- Developer: Doinksoft
- Publisher: Devolver Digital
- Platform: Microsoft Windows
- Release: 10 June 2019
- Genre: Various
- Mode: Single-player

= Devolver Bootleg =

Demake of a videogame compilation

Devolver Bootleg is a video game compilation of video game demakes based on real Devolver Digital games. It was developed by studio Doinksoft and published by Devolver Digital.
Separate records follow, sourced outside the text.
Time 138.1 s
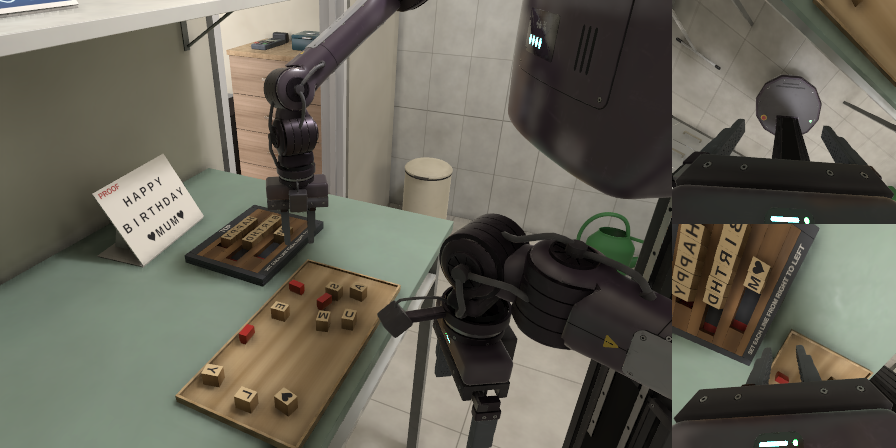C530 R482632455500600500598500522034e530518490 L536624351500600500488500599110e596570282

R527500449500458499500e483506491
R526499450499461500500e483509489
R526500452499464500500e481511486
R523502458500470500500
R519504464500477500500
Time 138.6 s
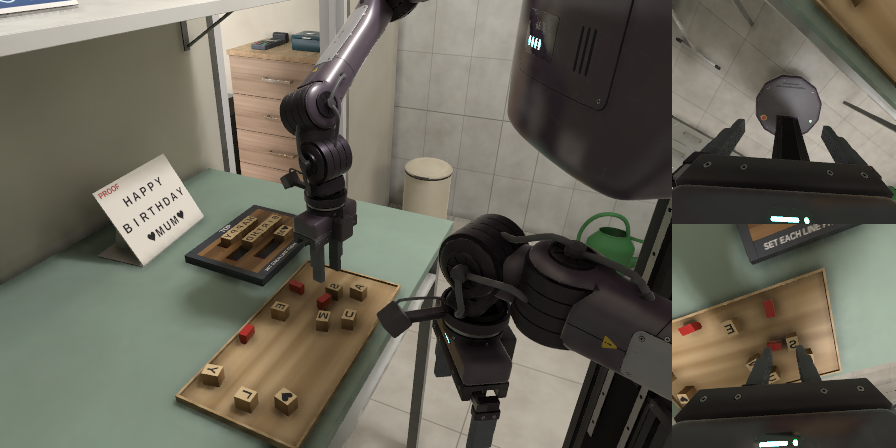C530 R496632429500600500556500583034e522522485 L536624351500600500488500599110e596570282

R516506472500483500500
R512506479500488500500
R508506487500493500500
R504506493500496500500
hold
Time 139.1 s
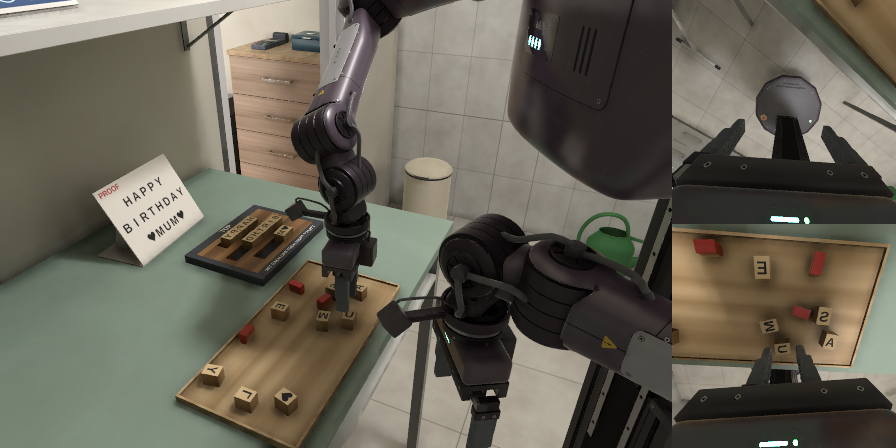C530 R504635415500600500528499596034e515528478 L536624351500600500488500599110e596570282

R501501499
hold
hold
Devolver Bootleg was announced during Devolver Digital's press conference at E3 2019 and released on 10 June 2019.

== List of games ==
The compilation includes eight titles, which are parodies of video games published by Devolver Digital.

| Original | Demake |
|---|---|
| Enter the Gungeon | Enter The Gun Dungeon |
| Hotline Miami | Hotline Milwaukee |
| Ape Out | Ape Out Jr. |
| Downwell | Shootyboots |
| Absolver | Super Absolver Mini: Turbo Fighting Championship |
| Gato Roboto | Catsylvania |
| Pikuniku | PikuBiku Ball Stars |
| Luftrausers | Luftrousers |

== Reception ==
Devolver Bootleg has garnered a 69 out of a 100, with "mixed or average reviews", on Metacritic.